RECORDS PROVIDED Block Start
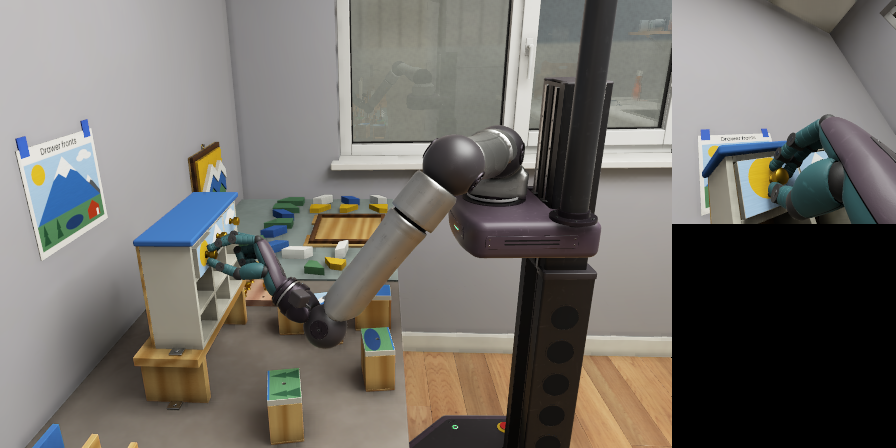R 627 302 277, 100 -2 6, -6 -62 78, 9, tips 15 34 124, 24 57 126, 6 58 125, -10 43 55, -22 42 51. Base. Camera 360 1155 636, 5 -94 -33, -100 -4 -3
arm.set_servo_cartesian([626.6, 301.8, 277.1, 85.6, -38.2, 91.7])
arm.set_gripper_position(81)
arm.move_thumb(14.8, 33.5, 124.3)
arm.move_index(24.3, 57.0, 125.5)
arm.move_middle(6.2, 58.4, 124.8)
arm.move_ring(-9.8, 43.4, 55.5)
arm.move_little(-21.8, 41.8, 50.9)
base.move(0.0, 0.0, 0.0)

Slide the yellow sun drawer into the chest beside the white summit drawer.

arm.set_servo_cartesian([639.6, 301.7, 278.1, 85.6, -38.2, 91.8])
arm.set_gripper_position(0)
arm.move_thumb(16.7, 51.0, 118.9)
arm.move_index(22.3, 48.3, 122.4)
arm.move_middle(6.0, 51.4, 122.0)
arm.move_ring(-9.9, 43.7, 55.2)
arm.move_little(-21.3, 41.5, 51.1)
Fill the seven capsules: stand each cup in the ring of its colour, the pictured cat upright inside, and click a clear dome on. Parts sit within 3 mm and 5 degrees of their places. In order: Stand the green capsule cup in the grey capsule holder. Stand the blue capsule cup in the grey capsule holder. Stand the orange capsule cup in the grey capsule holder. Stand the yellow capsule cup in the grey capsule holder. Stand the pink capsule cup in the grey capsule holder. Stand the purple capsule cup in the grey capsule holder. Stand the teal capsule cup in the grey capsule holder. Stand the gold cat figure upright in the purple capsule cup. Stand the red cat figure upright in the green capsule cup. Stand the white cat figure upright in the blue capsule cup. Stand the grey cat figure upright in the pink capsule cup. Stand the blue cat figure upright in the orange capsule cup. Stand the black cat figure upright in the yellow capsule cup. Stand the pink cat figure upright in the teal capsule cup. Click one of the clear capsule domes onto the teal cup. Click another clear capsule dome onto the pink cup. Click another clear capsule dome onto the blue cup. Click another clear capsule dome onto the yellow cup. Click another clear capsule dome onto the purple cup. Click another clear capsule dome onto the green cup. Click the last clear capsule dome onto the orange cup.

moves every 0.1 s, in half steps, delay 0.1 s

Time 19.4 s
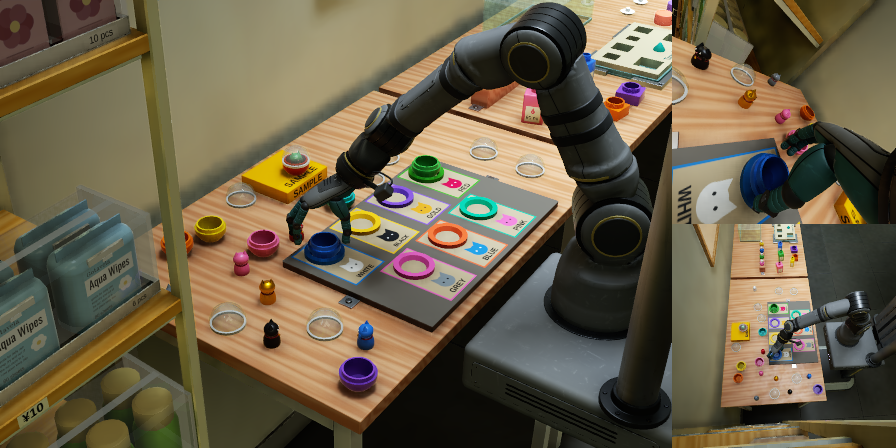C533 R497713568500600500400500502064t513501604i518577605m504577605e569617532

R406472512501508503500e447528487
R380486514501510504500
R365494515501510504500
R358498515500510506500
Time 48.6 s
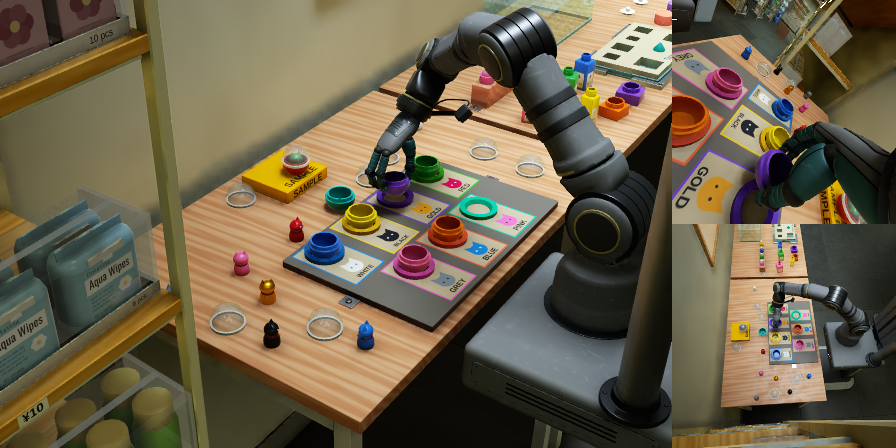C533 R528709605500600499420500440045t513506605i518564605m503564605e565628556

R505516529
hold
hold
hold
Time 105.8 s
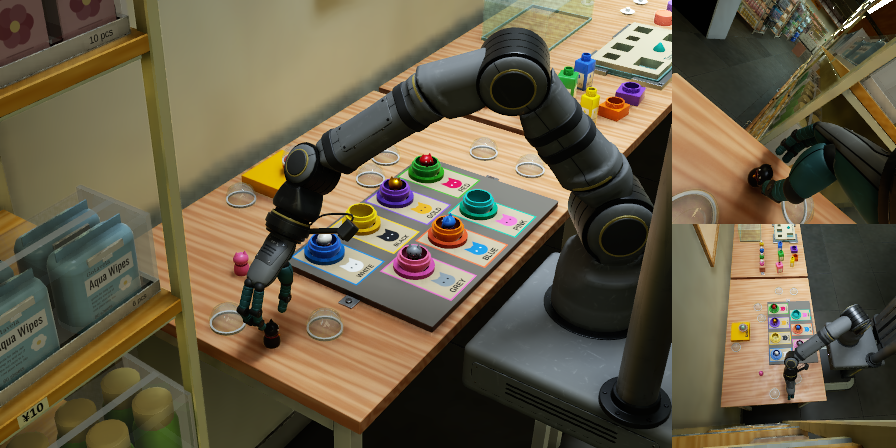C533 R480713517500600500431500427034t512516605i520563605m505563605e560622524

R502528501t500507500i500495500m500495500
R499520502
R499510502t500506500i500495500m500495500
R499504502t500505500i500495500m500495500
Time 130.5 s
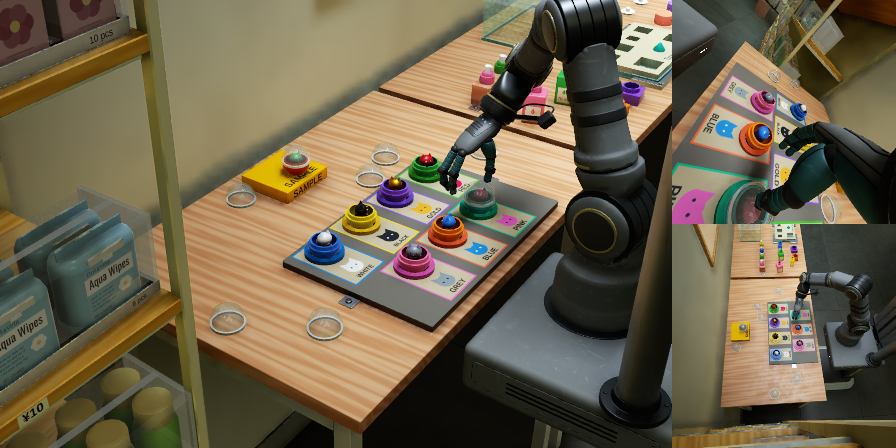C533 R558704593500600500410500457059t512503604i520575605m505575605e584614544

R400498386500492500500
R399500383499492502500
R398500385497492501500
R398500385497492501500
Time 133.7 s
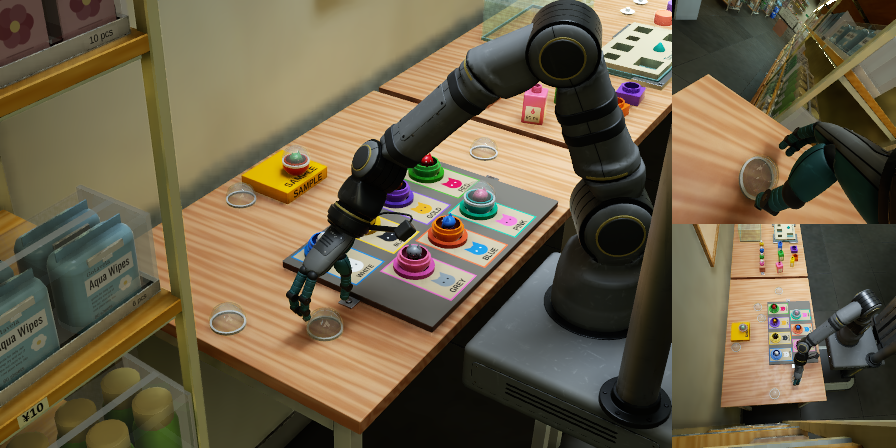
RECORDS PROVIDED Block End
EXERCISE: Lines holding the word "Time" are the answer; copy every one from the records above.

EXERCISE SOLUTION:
Time 19.4 s
Time 48.6 s
Time 105.8 s
Time 130.5 s
Time 133.7 s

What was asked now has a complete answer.